What Personal Peace is Like and How to Get There

The Road to Reconciliation

If you’re one of those people who says you can’t understand how you can forgive when you’ve been deeply hurt, how you can be silent when injustice abounds, or how you can rest when you must make amends; I would say you already know how, if you know how to sleep.

Even if you sleep poorly, you know how to sleep. Even if you don’t know how to get to the land of nod, you get there, almost every night, somehow.

To get to sleep, there are things you can do, but doing things only gets you so far. If you want to sleep, it’s best to be active during the day. Exercise will help you sleep because it makes you tired. You can’t be hungry when you go to sleep. It’s best to have a comfortable place to doze off, one that’s quiet, dark, and warm. The next thing you do to get to sleep is to follow a bedtime routine in which you wind down and cue your body to rest. Then, when your head hits the pillow, if you must think, it’s better to think of just one thing, rather than everything at once.

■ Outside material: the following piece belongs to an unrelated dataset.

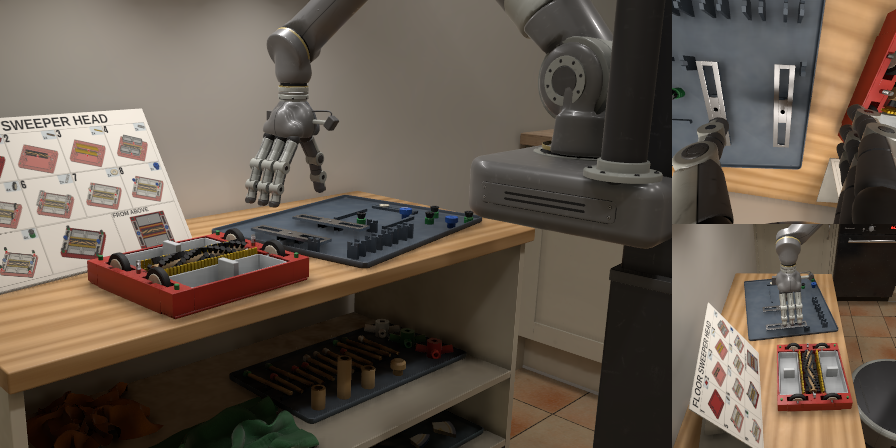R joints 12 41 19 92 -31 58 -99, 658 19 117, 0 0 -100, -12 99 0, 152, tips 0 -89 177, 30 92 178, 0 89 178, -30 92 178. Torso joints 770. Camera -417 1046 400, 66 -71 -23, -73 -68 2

However, once you get to a certain point, you don’t get to sleep by doing things. You’re required to stop doing, and just be. Then, as far as your conscious mind is concerned, as you fall asleep, you cease to be. As scary as it sounds, when you remove your ego’s defenses, sleep will take over.

So, will peace.

Just like sleep, there are certain things you can do to facilitate peace.

You can’t still be in danger and have peace; you must do what it takes to convince your partner to stop hurting you or you must escape.

You can’t expect to give away cheap pardon and have enduring peace; nor can you expect to have peace when you have an axe to grind, are swept away by your emotions, or are picking your sores. You have to wind down and cue your mind to accept peace, just as you cue your body to accept sleep.

You need to recognize the value of peace. Perhaps this comes when you are tired of waring with your loved one, or when you see what war can do. You get tired of war when war doesn’t achieve the things you want; when the arguments, the reprisals, and the revenge don’t get you anything good.

Guilt is famous for keeping people up nights, unless they do something to make amends. Just as the bumper stickers say: if you want peace, then do justice.

If these things you can do to facilitate peace look familiar, that’s because you just read a whole book about doing them. If you have worked towards reconciliation, then you’ve worked towards peace, even if you haven’t made it all the way.

If you achieve reconciliation, you get peace along with it. You can bed down beside your partner and sleep well for once.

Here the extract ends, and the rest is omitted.